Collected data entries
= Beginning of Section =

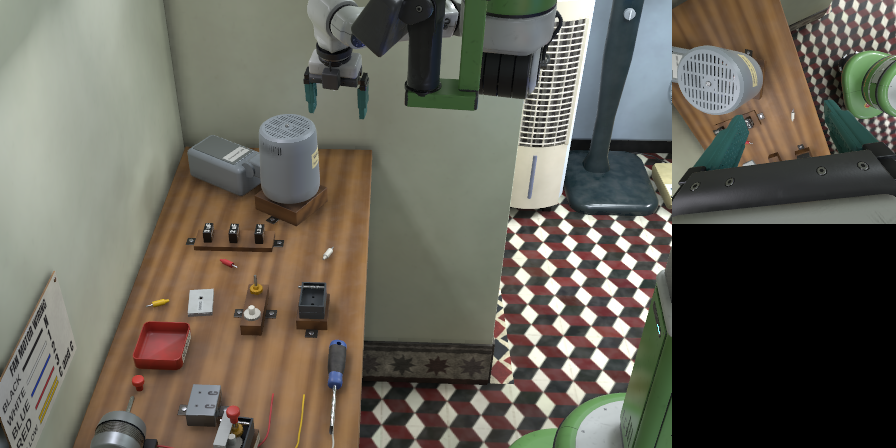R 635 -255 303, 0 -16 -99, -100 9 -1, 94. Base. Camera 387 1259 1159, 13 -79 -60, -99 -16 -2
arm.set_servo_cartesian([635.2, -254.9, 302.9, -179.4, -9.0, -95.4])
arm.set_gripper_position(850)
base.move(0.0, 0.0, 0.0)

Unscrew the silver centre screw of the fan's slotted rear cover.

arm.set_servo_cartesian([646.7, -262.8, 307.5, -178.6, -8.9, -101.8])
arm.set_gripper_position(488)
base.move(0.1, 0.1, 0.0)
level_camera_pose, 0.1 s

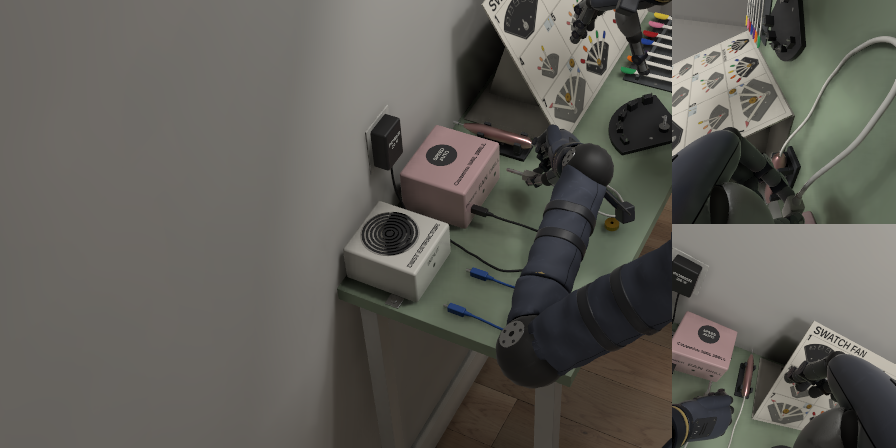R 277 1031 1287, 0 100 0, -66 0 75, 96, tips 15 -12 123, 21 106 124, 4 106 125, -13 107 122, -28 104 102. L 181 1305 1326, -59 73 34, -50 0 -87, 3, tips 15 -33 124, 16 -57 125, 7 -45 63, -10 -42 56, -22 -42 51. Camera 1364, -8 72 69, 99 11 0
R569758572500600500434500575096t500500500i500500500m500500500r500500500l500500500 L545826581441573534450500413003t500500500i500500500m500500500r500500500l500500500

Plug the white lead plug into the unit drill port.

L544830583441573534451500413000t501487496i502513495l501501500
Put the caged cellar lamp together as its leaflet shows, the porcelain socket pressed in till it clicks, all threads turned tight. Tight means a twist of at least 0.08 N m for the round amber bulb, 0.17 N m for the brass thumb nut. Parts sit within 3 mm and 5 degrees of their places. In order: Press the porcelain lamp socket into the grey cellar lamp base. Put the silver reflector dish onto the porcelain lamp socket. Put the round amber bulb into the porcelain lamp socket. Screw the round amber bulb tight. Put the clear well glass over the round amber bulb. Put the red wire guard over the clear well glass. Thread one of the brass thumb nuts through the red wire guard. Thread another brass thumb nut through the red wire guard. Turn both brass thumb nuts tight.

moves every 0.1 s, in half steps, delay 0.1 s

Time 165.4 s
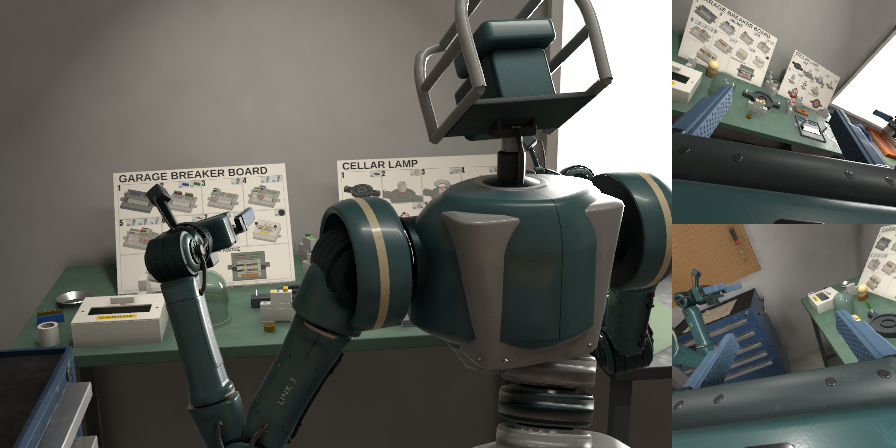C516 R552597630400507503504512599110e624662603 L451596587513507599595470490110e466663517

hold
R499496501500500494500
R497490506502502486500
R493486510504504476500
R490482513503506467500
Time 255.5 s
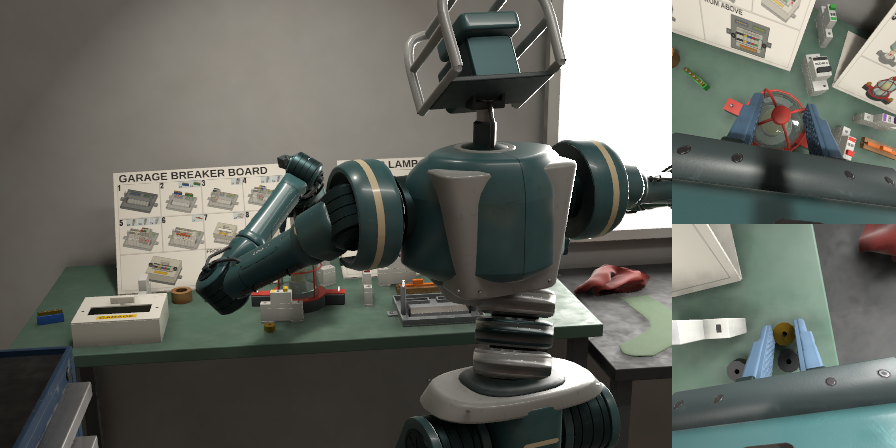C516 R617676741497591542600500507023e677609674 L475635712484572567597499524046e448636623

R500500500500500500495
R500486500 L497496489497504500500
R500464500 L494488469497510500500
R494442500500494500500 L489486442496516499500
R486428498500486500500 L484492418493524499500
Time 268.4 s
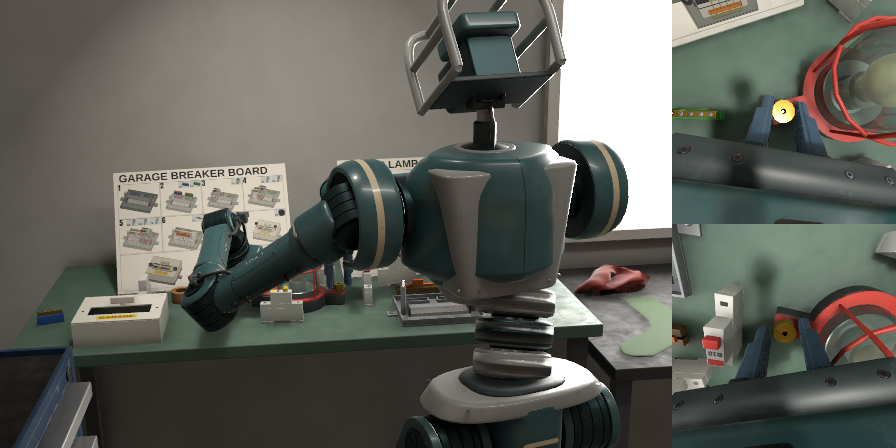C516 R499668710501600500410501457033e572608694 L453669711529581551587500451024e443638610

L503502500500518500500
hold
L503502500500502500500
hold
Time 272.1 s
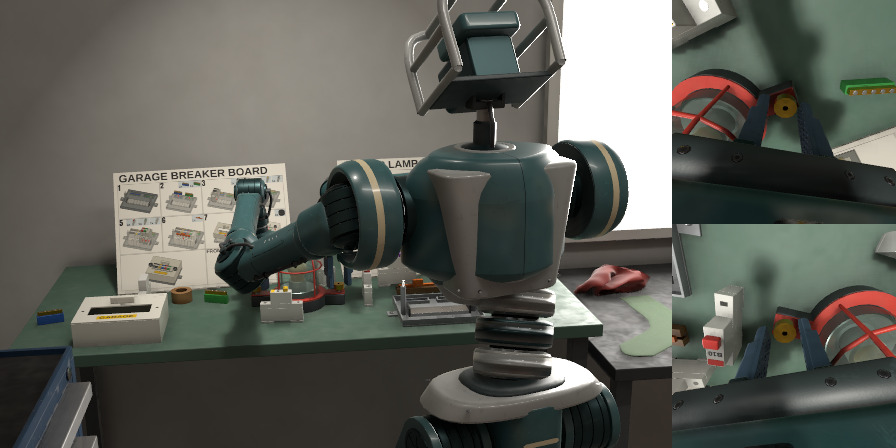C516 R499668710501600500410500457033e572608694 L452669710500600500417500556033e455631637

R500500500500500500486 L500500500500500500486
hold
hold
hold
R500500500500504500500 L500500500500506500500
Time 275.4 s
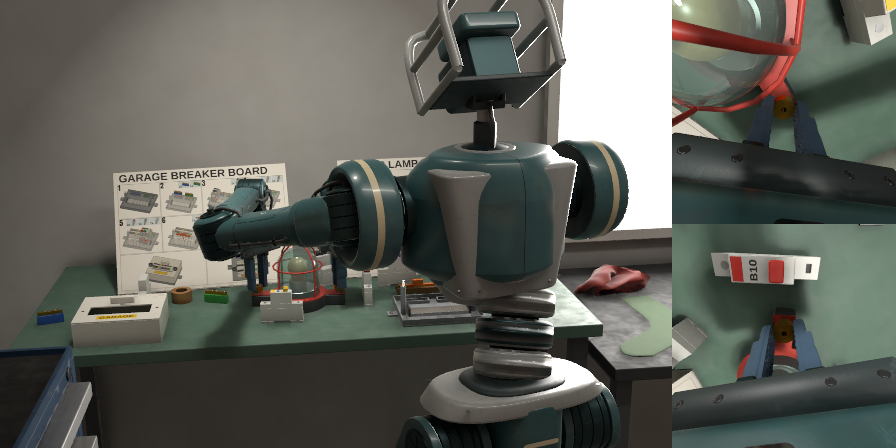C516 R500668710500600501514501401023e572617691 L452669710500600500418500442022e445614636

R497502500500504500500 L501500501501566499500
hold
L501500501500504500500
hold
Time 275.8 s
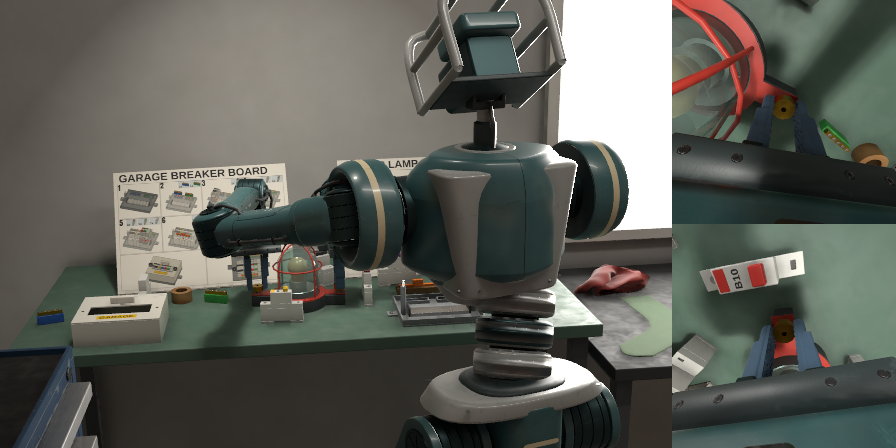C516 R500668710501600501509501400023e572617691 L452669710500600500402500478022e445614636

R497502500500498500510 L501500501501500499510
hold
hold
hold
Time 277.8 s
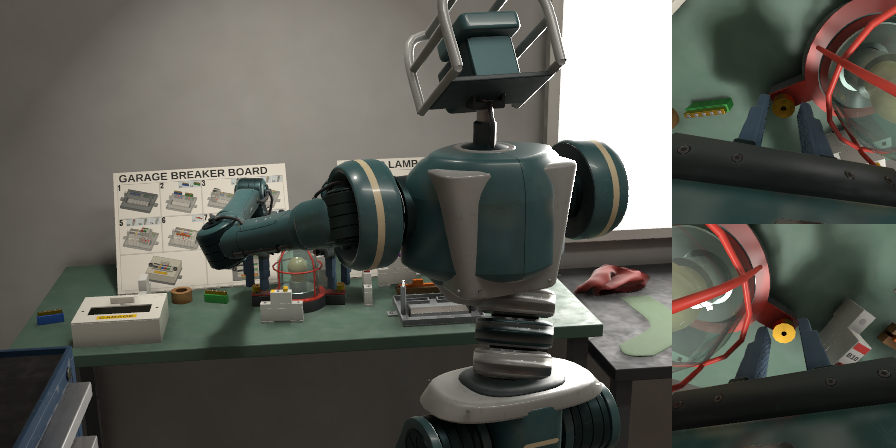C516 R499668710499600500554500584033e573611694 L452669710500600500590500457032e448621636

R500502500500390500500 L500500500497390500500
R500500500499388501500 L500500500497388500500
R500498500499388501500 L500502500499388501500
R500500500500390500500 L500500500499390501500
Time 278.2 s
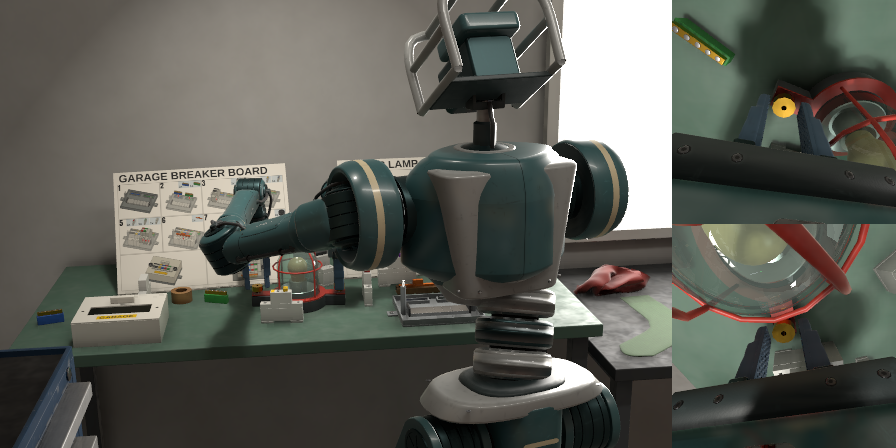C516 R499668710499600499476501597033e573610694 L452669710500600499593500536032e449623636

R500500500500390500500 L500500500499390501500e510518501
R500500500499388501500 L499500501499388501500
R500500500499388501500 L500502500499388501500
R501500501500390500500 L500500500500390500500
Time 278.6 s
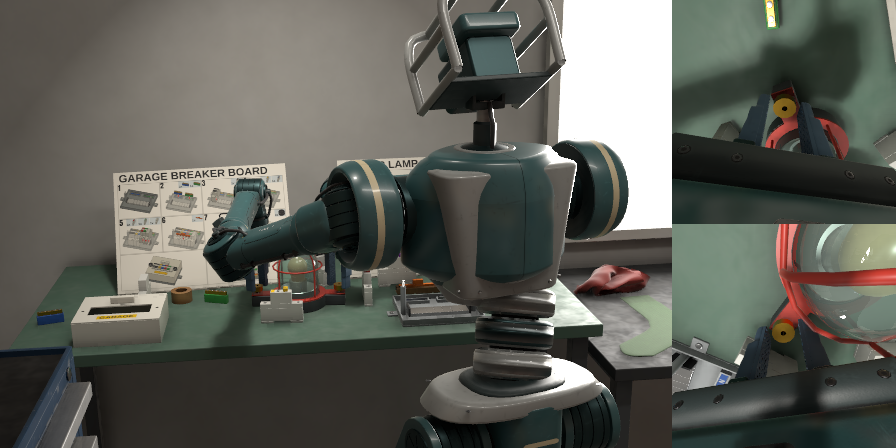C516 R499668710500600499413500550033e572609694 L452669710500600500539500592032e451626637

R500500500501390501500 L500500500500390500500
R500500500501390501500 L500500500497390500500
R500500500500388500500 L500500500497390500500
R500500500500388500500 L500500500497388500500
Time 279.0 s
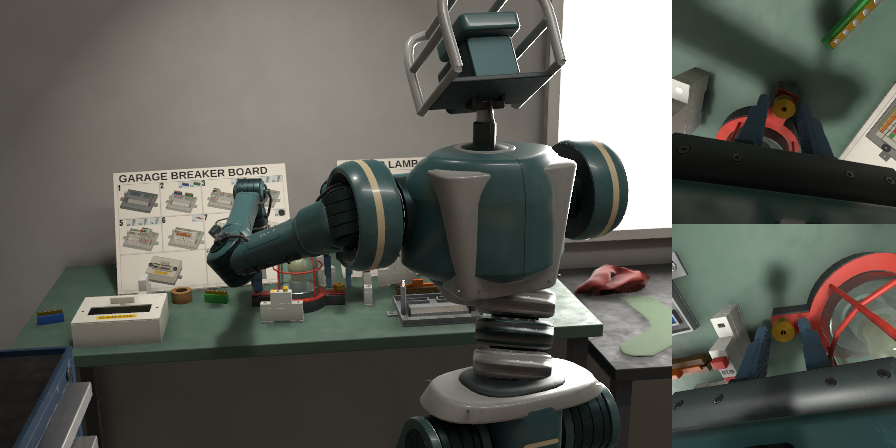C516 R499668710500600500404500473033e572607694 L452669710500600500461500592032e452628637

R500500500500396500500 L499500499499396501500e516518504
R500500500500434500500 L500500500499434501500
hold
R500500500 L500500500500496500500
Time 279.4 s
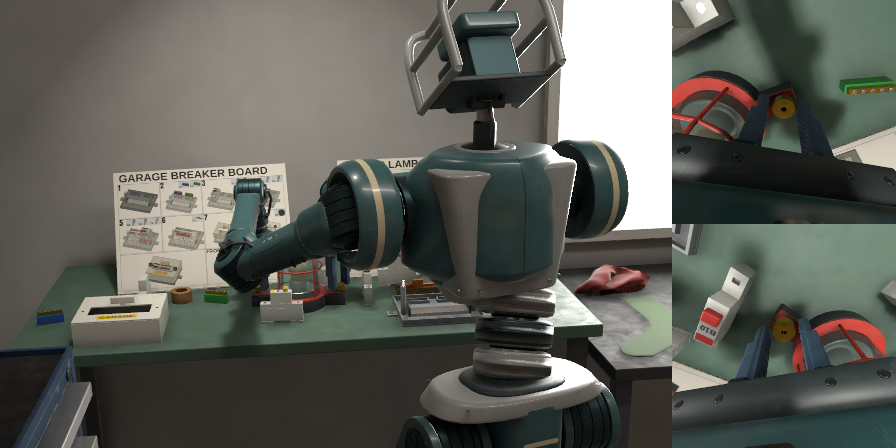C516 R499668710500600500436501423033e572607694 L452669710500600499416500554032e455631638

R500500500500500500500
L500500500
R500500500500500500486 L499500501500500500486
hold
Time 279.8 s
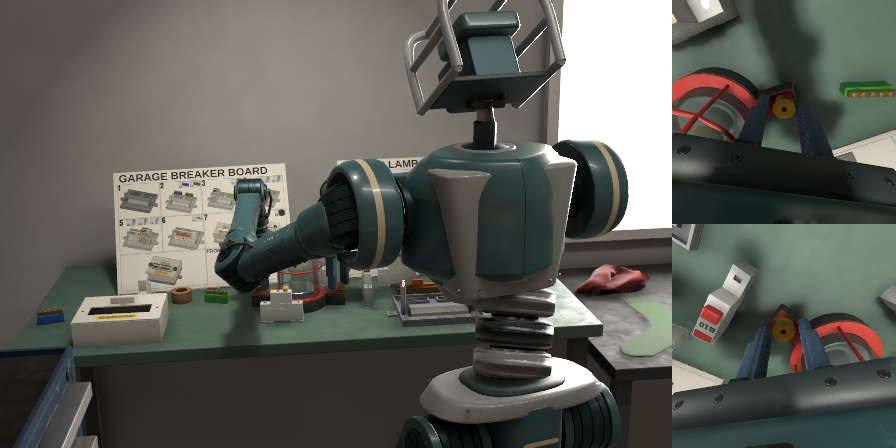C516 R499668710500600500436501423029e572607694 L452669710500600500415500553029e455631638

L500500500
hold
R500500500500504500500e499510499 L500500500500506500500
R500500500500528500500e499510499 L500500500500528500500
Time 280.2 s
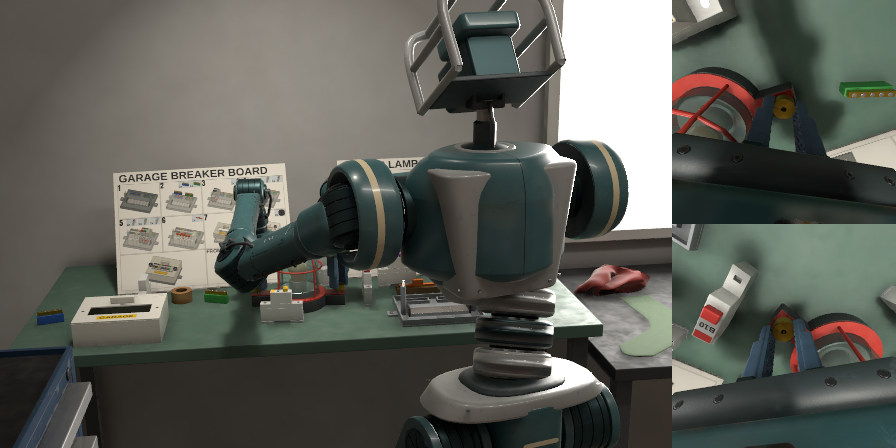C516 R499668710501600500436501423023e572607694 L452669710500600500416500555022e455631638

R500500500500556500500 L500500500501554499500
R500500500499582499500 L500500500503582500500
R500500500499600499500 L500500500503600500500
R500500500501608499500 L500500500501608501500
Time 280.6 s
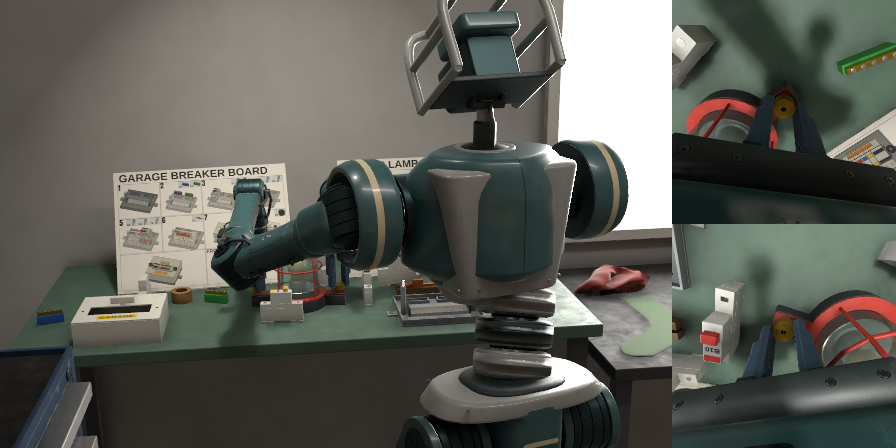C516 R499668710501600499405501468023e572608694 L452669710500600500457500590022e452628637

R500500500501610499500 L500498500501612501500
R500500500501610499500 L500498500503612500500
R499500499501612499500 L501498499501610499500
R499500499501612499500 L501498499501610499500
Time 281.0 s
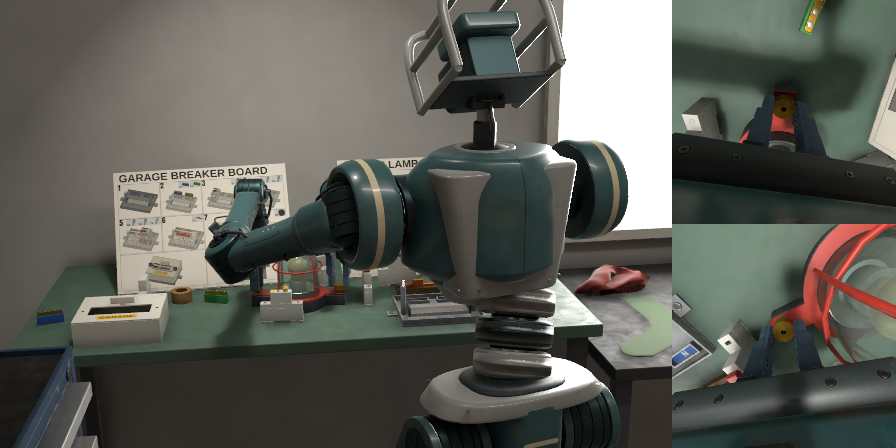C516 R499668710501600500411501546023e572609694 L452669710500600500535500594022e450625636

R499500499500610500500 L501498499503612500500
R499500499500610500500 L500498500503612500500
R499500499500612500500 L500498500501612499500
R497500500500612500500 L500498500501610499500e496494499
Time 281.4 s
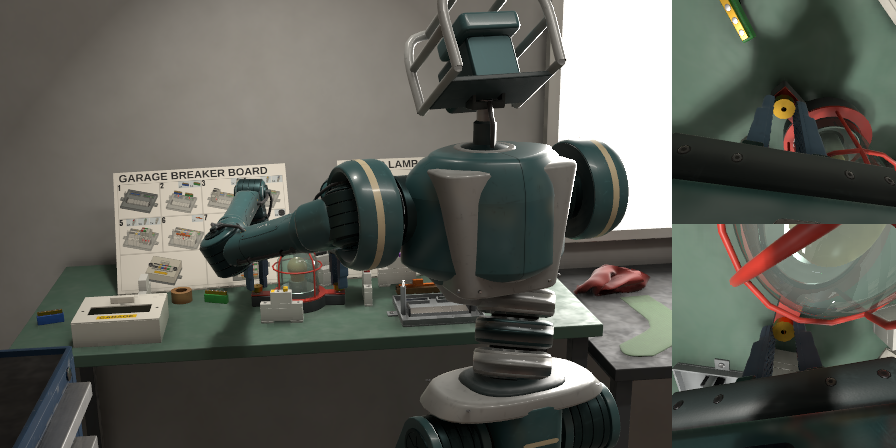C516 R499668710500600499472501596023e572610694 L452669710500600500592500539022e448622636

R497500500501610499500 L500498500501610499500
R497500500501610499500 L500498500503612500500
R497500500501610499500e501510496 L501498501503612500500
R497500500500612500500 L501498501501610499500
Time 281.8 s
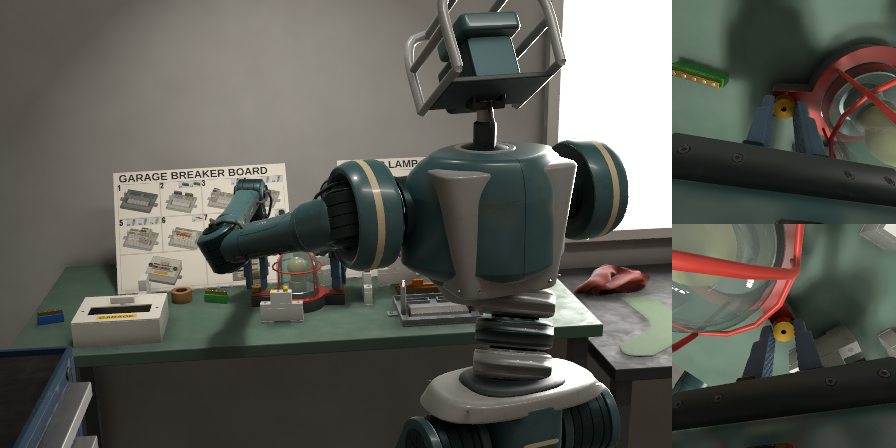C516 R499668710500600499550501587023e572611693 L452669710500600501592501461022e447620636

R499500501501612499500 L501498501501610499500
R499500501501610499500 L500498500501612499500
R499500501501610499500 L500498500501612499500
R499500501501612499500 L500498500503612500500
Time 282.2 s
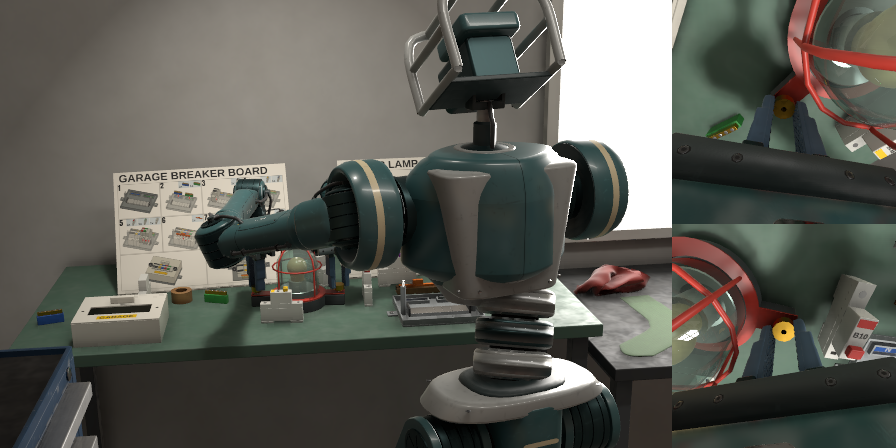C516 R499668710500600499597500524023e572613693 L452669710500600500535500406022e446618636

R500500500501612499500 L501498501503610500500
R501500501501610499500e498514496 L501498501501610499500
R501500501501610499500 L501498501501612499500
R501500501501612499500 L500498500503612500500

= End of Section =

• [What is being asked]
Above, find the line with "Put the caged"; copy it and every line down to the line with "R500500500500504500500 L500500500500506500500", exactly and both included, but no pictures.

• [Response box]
Put the caged cellar lamp together as its leaflet shows, the porcelain socket pressed in till it clicks, all threads turned tight. Tight means a twist of at least 0.08 N m for the round amber bulb, 0.17 N m for the brass thumb nut. Parts sit within 3 mm and 5 degrees of their places. In order: Press the porcelain lamp socket into the grey cellar lamp base. Put the silver reflector dish onto the porcelain lamp socket. Put the round amber bulb into the porcelain lamp socket. Screw the round amber bulb tight. Put the clear well glass over the round amber bulb. Put the red wire guard over the clear well glass. Thread one of the brass thumb nuts through the red wire guard. Thread another brass thumb nut through the red wire guard. Turn both brass thumb nuts tight.

moves every 0.1 s, in half steps, delay 0.1 s

Time 165.4 s
C516 R552597630400507503504512599110e624662603 L451596587513507599595470490110e466663517

hold
R499496501500500494500
R497490506502502486500
R493486510504504476500
R490482513503506467500
Time 255.5 s
C516 R617676741497591542600500507023e677609674 L475635712484572567597499524046e448636623

R500500500500500500495
R500486500 L497496489497504500500
R500464500 L494488469497510500500
R494442500500494500500 L489486442496516499500
R486428498500486500500 L484492418493524499500
Time 268.4 s
C516 R499668710501600500410501457033e572608694 L453669711529581551587500451024e443638610

L503502500500518500500
hold
L503502500500502500500
hold
Time 272.1 s
C516 R499668710501600500410500457033e572608694 L452669710500600500417500556033e455631637

R500500500500500500486 L500500500500500500486
hold
hold
hold
R500500500500504500500 L500500500500506500500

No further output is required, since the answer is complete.